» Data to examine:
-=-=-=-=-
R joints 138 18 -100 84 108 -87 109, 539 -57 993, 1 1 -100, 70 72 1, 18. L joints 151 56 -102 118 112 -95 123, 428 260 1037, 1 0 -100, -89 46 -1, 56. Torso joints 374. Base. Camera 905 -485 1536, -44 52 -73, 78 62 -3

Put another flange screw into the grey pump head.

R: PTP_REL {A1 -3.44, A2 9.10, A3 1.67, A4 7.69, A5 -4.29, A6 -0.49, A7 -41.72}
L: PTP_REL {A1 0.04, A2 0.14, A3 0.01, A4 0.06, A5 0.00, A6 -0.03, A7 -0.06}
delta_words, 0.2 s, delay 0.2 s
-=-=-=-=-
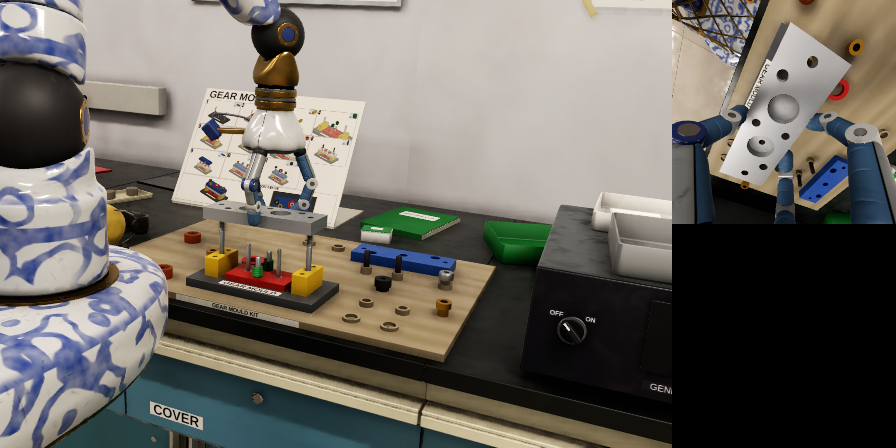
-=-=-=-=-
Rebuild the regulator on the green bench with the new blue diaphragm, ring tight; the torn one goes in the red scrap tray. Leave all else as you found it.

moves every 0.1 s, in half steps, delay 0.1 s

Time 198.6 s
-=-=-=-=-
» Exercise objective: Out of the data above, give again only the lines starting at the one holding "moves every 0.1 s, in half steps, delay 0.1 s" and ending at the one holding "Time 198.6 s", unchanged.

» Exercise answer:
moves every 0.1 s, in half steps, delay 0.1 s

Time 198.6 s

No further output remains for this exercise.